One challenge I ran into with AI use this semester was deciding when to use it. I struggled with this because sometimes I feel like I’ll be too quick to default to it. I feel like my line between actual coding knowledge and knowledge I fostered with AI is blurring a little bit. While I think the integration of AI in software engineering education is beneficial in some aspects, we should acknowledge the limitations of AI (hallucinations, cost to use it) and make sure that we’re still prioritizing using our own skills to create, instead of relying on AI to create everything. If we are to further integrate it into education, we need to teach everyone how to use it responsibly. For example, everyone should know basic prompt engineering so that they can get the best possible outputs from generative AI. It’s also important to teach people not to overrely on it, and when it isn’t giving them the best answer, it’s okay to stop using it.

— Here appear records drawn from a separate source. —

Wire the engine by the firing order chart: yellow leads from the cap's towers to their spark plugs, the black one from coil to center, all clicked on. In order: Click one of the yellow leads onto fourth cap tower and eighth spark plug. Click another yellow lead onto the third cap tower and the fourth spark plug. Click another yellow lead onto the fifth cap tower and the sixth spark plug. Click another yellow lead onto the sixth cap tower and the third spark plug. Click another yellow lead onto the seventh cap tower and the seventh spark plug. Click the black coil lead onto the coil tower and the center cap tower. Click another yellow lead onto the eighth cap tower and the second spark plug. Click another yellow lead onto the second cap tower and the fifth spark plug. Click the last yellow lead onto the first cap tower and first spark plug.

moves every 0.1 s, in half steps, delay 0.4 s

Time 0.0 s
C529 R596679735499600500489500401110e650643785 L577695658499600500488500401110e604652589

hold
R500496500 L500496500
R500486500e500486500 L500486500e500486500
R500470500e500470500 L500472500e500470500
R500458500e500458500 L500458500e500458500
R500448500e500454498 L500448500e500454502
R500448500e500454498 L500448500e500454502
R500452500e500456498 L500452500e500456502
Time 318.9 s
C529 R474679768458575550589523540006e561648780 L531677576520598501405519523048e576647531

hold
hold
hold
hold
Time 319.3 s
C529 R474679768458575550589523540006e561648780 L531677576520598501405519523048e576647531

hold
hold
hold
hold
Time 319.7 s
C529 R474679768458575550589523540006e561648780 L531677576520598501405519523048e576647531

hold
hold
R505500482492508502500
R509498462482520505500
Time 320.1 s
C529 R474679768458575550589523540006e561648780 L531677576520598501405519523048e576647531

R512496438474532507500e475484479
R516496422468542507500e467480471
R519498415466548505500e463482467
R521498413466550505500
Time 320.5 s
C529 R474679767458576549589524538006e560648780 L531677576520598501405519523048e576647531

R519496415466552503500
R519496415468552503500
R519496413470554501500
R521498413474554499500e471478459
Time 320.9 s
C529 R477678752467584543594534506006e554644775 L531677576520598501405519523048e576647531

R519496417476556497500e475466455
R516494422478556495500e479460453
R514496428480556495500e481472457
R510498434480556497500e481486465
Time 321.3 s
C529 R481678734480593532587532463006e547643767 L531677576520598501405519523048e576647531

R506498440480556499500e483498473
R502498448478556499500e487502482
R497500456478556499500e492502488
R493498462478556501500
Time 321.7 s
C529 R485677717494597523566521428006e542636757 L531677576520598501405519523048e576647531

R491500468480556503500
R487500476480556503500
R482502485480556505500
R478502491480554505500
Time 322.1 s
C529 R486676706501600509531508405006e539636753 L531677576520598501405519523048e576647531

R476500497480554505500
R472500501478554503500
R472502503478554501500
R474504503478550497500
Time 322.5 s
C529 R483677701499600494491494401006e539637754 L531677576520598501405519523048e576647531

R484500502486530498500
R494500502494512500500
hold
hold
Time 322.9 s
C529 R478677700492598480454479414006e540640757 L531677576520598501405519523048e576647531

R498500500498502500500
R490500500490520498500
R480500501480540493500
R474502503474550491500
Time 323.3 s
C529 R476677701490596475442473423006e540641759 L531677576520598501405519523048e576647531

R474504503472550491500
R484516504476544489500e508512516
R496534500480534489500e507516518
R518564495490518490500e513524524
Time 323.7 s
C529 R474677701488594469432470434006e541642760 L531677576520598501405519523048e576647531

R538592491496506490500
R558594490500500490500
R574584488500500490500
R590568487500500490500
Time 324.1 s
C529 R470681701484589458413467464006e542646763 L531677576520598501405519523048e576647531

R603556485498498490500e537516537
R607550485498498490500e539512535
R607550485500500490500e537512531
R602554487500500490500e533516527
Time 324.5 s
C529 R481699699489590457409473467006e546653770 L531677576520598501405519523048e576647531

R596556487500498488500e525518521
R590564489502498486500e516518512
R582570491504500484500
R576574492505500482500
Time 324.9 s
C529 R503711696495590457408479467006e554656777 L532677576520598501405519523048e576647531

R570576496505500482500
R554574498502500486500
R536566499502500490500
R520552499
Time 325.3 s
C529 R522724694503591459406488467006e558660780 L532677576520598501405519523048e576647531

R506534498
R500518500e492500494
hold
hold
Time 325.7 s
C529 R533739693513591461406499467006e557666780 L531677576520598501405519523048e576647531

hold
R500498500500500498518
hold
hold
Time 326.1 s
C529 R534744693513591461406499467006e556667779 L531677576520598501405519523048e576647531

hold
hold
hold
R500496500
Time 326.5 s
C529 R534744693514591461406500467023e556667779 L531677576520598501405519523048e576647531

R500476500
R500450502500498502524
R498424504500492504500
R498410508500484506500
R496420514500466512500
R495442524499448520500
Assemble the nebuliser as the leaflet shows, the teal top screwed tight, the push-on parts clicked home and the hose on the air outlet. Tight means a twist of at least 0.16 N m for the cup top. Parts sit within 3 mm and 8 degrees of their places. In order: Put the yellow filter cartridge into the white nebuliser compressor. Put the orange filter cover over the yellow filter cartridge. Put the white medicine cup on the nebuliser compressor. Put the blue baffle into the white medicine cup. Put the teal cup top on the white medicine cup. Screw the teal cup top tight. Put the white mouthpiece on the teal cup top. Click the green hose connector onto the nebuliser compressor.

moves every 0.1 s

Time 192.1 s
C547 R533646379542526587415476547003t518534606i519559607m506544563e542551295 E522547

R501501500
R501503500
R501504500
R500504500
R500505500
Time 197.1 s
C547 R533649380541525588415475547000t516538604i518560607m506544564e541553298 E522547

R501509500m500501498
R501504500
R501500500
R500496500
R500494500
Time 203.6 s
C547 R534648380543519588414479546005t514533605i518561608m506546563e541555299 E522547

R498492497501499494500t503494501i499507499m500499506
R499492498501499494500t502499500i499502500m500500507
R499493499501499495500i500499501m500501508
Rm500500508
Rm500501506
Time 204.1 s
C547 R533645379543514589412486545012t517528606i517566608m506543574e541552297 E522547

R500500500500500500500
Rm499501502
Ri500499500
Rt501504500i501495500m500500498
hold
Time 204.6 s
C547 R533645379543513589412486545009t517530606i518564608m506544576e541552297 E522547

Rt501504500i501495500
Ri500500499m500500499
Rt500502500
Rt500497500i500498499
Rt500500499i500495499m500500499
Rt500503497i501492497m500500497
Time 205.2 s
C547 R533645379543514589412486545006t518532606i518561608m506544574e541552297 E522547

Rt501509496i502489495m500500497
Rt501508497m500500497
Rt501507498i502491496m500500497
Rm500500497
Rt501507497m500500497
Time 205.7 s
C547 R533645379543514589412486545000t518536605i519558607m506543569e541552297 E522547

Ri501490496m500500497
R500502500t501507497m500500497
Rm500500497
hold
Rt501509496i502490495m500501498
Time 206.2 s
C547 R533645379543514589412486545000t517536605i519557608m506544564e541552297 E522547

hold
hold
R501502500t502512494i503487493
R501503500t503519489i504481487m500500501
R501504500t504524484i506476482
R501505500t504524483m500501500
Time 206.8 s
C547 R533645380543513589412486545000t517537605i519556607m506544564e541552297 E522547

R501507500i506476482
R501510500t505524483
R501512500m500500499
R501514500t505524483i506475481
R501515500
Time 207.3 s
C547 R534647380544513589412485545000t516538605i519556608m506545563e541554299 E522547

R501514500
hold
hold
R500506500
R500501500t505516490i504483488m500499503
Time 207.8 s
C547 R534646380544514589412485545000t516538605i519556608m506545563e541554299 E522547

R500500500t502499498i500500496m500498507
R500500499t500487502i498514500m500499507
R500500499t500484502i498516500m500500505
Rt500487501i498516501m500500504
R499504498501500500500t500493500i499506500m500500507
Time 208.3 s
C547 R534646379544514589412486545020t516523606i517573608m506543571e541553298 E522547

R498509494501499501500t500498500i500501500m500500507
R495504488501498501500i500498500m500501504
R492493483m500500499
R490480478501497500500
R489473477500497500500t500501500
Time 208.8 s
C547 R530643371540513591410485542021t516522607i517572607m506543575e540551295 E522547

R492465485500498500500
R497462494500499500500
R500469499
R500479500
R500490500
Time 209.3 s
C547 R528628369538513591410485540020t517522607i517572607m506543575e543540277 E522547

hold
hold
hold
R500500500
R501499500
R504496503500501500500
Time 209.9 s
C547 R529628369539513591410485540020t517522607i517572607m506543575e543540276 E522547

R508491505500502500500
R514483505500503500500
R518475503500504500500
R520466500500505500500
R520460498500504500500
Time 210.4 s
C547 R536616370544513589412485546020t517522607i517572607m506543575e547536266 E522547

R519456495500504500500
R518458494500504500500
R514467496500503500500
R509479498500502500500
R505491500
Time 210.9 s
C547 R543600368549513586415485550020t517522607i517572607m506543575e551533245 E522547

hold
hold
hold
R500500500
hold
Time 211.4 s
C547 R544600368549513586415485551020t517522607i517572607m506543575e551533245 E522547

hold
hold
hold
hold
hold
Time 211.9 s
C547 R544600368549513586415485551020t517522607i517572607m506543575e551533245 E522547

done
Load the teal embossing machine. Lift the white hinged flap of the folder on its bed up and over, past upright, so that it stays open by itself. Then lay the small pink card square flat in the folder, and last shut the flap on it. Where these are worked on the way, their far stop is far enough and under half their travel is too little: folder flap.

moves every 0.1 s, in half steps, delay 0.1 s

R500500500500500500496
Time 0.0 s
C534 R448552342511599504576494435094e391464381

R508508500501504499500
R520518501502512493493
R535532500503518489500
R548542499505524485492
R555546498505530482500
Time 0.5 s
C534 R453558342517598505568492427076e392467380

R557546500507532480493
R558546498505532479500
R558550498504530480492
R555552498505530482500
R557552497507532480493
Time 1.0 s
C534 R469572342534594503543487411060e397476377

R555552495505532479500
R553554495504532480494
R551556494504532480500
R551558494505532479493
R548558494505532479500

Compared to traditional teaching methods, I think that AI-enhanced learning provides a couple of benefits. One benefit of employing AI-enhanced learning is that students can spend less time listening to boring lectures, and more time actually building and applying concepts taught in the course. With AI, it’s easier for students to quickly learn more about topics (especially with AI-enhanced web search), so teachers could potentially spend less time lecturing students and more time teaching them how to apply that knowledge. This would help students stay engaged during class. Another benefit would be that AI can help students create products faster than they could before. My main drawback is the knowledge retention, as it’s so easy to default to copying and pasting code that AI generates, and little to no learning is done through that. AI can also use coding concepts that beginner developers are unfamiliar with, and I think that also impedes real learning. That’s why I think it’s important to know that AI can’t completely replace traditional learning, but it can aid that learning.
Given the rapid rise of agentic AI development and tech giants like Microsoft investing so heavily into AI development, I think that it’ll be important for at least AI basics to be incorporated into college computer science curricula. However, given that almost every compsci student will be using AI in some capacity, it’ll be a challenge to assess students’ actual knowledge on coding concepts. I’m not sure how else to combat this other than teachers giving more tests on paper.
After this semester, I found out more about how to constructively use AI when developing software. AI is helpful when it comes to debugging and resolving issues in code, explaining snippets of code, and breaking down tasks into more manageable steps. AI is not so helpful when it comes to consistently generating accurate and desirable answers, so I always must take each response with a grain of salt. In order to improve ICS314 with further integration of AI, I think that there should be a module that teaches students about responsible and ethical AI use, so that they can know how to use it in order to benefit their learning instead of hinder it (it’s really easy to hinder learning with AI). This module should probably consist of a prompt engineering tutorial, an article on the pitfalls of generative AI, and a video lecture on how to use AI responsibly in software development.